Leonor de Acevedo, la esposa de César, llegó a Monterrey a primera hora de la tarde. La noticia de la prisión de su marido llegó a ella mucho antes, y, presa de una terrible agonía, quiso, en seguida, acudir junto a su esposo.

—No lo haga, señora —aconsejó Martínez—. Ahora no podría hacer nada por él. Ya me ha dado instrucciones.

—¿Cómo ha podido ser tan loco? —sollozó la joven, cuando ella y el capataz estuvieron encerrados en su casa—. ¿Por qué ha hecho eso?

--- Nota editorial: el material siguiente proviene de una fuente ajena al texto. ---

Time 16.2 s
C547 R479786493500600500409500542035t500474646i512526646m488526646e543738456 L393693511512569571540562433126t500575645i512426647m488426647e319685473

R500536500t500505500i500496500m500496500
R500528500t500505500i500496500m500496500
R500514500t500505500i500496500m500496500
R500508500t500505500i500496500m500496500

Durante varios minutos dio rienda suelta a sus lágrimas, luego, algo más calmada, declaró:

—Tenemos que salvarle. Sea como sea, aunque tengamos que dar toda nuestra fortuna. ¡Ya sabía yo que esto tenía que acabar mal! ¡Matar a tres hombres, y uno de ellos el propio gobernador de California! ¿Cómo? ¡Oh! Ya sé que es inútil lamentarse y que lo hecho no tiene remedio. César tuvo sus motivos para hacer lo que hizo. Estoy segura.

—El señor me dejó una carta para usted —anunció Martínez—. Creo que temía algo de lo que ha ocurrido.

—¿Una carta? —La esperanza brilló en los hermosos ojos de Leonor—. ¡Pronto! ¿Dónde está? Dámela en seguida.

Julián salió de la estancia, regresando un momento después con una carta y un paquete. Éste contenía el antifaz y las armas del
Coyote
, así como su traje. Leonor abrió en seguida la carta y a medida que la iba leyendo su rostro se iba iluminando.